Life and death in the United States
Regard for his family still kept his wife reluctantly from the stage; but when Wignell, of the New Theatre, Philadelphia, offered her an engagement in 1796, Merry, to whom life in London was becoming embarrassing, gave his consent, and in October they landed at New York. On 5 Dec. Mrs. Merry appeared in Philadelphia as Juliet, "perhaps the best Juliet", Dunlap thought, "that was ever seen or heard". She acted in New York next year, and afterwards in the chief cities of the union, everywhere leaving her American rivals behind. Merry himself, in 1797, brought out his drama, The Abbey of St. Augustine, at Philadelphia, but for the most part contented himself with the unofficial laureateship which the younger writers granted to his London reputation.
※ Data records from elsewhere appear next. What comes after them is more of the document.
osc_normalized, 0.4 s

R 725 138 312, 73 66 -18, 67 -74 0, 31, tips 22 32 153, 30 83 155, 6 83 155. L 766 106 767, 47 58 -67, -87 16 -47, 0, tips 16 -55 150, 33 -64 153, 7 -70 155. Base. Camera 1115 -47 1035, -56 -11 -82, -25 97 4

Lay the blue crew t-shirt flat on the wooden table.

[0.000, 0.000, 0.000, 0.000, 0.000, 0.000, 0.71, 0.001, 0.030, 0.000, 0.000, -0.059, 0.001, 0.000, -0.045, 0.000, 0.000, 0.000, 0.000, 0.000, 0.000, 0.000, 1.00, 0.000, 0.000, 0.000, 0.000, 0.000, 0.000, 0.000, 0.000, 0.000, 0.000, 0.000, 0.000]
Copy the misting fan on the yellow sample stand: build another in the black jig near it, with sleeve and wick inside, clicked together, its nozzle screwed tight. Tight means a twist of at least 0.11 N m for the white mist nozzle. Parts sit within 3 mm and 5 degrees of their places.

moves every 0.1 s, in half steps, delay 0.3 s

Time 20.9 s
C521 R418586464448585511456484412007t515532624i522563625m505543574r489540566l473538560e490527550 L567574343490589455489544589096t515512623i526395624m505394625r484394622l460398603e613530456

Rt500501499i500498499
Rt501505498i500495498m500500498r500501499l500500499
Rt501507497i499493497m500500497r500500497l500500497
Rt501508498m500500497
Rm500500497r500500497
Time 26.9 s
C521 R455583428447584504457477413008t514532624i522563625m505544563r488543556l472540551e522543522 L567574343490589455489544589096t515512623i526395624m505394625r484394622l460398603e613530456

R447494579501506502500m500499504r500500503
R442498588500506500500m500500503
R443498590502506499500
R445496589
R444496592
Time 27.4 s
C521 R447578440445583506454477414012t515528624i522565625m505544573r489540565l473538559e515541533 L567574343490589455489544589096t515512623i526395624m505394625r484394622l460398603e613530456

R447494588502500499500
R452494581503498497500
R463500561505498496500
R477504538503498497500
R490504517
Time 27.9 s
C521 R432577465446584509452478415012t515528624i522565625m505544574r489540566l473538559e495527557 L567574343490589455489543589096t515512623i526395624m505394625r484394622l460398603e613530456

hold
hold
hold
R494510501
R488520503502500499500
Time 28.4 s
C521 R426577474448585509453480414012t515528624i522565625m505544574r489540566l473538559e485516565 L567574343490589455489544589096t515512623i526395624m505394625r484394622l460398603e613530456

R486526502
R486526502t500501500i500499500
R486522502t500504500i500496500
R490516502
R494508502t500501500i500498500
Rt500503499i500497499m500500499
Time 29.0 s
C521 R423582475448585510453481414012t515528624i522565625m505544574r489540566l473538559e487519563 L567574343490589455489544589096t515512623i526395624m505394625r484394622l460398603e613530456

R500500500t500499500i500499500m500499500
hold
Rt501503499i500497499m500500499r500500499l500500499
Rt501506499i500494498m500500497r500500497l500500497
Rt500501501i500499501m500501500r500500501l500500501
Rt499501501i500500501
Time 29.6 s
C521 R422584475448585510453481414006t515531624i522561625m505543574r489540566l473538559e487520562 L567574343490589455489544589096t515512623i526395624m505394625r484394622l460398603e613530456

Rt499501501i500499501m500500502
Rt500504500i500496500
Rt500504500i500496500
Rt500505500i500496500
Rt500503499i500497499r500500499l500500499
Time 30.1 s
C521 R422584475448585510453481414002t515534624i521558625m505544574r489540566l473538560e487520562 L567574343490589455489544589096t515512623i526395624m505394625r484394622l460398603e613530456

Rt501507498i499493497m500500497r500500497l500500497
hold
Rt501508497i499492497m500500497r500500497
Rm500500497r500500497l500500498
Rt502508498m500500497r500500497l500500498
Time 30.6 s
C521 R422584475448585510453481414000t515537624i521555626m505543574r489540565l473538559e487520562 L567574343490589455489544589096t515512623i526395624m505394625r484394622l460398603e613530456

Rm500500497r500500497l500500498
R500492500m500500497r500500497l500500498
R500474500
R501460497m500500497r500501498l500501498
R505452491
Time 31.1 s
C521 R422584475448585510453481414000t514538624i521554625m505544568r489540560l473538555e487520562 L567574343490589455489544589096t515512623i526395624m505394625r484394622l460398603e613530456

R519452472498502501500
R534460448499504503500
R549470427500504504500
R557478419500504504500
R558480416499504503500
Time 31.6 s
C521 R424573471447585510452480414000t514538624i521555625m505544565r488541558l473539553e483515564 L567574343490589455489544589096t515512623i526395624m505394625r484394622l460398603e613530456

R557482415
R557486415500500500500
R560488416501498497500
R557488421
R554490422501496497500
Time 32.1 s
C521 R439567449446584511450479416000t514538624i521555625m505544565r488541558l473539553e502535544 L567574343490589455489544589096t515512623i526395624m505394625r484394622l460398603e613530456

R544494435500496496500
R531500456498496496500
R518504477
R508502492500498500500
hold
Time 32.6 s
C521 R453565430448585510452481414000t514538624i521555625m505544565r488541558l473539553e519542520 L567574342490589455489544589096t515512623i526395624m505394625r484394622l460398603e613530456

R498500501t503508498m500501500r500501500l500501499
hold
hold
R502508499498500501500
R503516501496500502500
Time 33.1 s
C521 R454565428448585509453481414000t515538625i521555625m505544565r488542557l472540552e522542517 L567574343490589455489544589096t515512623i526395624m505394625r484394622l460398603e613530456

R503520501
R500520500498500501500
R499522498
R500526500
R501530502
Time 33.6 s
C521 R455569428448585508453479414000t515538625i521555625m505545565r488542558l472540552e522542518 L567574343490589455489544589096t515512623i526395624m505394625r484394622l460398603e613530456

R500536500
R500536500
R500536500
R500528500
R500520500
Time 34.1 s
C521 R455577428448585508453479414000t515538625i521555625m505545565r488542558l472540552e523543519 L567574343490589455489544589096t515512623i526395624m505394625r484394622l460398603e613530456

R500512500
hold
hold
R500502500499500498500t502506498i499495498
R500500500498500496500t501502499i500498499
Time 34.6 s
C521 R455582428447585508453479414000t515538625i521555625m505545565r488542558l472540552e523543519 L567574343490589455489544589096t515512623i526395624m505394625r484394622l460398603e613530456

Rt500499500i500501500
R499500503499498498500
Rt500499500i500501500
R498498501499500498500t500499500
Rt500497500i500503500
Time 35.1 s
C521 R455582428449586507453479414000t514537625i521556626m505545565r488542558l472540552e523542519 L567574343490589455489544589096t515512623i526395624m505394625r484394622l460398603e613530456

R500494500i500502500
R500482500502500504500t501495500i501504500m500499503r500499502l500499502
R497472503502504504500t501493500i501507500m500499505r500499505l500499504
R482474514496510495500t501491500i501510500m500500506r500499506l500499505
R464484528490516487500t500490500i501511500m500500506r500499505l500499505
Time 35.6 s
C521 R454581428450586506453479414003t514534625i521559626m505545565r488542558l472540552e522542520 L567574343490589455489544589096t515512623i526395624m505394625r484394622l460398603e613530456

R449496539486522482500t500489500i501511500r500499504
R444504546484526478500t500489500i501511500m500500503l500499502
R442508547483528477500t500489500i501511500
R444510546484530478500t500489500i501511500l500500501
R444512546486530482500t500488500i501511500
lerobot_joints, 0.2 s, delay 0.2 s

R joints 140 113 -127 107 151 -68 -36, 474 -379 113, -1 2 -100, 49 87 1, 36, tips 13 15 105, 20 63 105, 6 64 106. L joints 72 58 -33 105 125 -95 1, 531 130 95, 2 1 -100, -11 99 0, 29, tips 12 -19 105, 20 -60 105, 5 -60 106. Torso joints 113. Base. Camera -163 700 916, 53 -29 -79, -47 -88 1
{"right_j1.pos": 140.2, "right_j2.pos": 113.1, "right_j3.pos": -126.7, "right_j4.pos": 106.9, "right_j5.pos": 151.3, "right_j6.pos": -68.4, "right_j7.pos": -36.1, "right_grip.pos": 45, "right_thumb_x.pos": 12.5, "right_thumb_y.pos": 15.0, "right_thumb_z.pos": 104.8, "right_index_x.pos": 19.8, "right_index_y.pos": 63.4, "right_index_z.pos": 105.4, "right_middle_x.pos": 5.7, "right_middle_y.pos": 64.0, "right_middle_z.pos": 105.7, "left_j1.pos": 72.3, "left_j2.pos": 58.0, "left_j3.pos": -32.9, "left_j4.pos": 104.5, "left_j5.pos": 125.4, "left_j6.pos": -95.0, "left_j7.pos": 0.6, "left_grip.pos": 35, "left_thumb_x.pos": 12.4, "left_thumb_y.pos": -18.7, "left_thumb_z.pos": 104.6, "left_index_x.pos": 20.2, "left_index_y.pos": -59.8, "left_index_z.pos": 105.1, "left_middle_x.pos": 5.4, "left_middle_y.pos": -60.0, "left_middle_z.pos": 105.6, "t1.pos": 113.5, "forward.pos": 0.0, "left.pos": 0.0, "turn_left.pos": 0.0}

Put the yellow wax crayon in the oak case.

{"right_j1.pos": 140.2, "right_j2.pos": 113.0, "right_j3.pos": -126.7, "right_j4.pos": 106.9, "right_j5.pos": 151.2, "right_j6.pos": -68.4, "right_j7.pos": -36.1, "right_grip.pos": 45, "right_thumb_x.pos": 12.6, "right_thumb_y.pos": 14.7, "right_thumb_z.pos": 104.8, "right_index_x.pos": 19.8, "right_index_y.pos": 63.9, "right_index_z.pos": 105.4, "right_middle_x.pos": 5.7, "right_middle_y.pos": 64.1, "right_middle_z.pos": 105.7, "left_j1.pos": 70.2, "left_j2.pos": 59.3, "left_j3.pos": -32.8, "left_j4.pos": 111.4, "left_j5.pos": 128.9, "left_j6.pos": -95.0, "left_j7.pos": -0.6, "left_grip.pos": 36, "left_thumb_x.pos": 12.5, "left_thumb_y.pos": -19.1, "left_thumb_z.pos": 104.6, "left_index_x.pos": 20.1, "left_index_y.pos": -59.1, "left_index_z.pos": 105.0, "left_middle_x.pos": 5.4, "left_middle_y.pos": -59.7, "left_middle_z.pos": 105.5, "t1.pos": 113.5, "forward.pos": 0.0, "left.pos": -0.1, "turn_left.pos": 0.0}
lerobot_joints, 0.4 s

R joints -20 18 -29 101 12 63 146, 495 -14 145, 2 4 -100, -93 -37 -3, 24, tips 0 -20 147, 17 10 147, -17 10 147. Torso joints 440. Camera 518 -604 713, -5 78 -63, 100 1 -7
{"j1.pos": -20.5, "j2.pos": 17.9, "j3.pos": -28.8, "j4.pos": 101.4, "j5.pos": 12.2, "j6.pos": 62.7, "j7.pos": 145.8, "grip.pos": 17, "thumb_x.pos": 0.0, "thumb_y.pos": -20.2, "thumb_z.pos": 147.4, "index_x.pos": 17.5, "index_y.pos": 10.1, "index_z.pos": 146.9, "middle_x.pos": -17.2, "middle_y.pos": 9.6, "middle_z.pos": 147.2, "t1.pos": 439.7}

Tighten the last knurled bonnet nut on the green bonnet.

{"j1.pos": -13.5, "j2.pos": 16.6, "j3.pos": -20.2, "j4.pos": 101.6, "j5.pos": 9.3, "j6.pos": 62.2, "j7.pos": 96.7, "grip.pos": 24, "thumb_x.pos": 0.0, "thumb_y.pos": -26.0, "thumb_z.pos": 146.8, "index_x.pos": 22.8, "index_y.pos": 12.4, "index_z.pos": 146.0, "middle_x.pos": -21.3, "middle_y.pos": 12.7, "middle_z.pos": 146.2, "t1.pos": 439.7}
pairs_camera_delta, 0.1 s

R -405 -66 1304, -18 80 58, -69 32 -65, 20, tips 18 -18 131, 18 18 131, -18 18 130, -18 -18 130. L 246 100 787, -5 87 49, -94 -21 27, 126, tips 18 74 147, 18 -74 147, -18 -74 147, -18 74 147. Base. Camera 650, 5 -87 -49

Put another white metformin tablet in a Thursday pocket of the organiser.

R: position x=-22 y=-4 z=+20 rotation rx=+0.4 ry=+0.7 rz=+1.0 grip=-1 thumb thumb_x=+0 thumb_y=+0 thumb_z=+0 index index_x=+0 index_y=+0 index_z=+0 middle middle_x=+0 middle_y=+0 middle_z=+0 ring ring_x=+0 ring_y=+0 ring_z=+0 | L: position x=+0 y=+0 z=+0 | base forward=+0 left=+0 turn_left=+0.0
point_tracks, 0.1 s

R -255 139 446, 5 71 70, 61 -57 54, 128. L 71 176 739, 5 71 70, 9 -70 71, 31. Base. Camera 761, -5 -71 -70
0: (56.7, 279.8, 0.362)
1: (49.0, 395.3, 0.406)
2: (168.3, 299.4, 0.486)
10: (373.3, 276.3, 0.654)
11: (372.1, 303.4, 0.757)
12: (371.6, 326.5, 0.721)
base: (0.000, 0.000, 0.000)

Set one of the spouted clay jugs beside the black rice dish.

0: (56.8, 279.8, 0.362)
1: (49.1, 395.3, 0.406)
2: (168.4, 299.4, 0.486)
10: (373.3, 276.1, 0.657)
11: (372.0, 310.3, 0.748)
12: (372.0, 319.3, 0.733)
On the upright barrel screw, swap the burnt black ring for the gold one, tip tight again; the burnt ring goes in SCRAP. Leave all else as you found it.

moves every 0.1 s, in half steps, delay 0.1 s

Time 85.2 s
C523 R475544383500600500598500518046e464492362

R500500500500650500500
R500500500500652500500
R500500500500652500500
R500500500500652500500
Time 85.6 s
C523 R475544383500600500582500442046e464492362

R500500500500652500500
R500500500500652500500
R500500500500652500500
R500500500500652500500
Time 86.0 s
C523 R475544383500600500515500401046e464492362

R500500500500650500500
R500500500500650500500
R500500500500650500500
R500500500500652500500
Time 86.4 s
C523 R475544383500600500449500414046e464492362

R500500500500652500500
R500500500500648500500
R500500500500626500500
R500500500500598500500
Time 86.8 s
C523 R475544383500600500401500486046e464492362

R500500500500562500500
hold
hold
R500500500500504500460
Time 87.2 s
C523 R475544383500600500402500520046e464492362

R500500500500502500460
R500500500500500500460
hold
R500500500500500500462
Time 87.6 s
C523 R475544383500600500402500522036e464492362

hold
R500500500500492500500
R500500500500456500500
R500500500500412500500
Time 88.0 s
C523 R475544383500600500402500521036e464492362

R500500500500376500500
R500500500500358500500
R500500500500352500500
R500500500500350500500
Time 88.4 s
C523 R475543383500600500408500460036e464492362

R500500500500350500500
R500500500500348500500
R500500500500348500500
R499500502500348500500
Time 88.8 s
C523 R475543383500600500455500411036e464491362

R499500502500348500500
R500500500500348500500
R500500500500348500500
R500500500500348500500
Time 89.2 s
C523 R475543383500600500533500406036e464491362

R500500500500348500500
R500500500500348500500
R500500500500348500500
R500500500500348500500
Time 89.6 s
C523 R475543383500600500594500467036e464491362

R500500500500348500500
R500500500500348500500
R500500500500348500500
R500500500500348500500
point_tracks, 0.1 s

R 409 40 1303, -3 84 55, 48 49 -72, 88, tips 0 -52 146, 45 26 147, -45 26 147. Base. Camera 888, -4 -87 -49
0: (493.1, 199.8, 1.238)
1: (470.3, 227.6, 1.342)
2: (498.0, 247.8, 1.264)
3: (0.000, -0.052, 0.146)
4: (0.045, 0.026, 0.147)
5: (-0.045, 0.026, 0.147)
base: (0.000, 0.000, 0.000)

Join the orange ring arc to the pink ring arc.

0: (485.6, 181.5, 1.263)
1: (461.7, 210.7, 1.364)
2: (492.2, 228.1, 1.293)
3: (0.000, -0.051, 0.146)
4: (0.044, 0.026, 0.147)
In 1798 he was living in Baltimore and still clinging to his faith in the French Revolution. On 14 Dec., in the morning, while walking in his garden, he fell in an apoplectic fit, and three hours later was dead.
Only The Laurel of Liberty has ever been reissued (British Library, 2011, ISBN 1-2411-7937-9). The Magician no Conjuror (with music by Joseph Mazzinghi) was performed at the Theatre Royal, Covent Garden in 1972.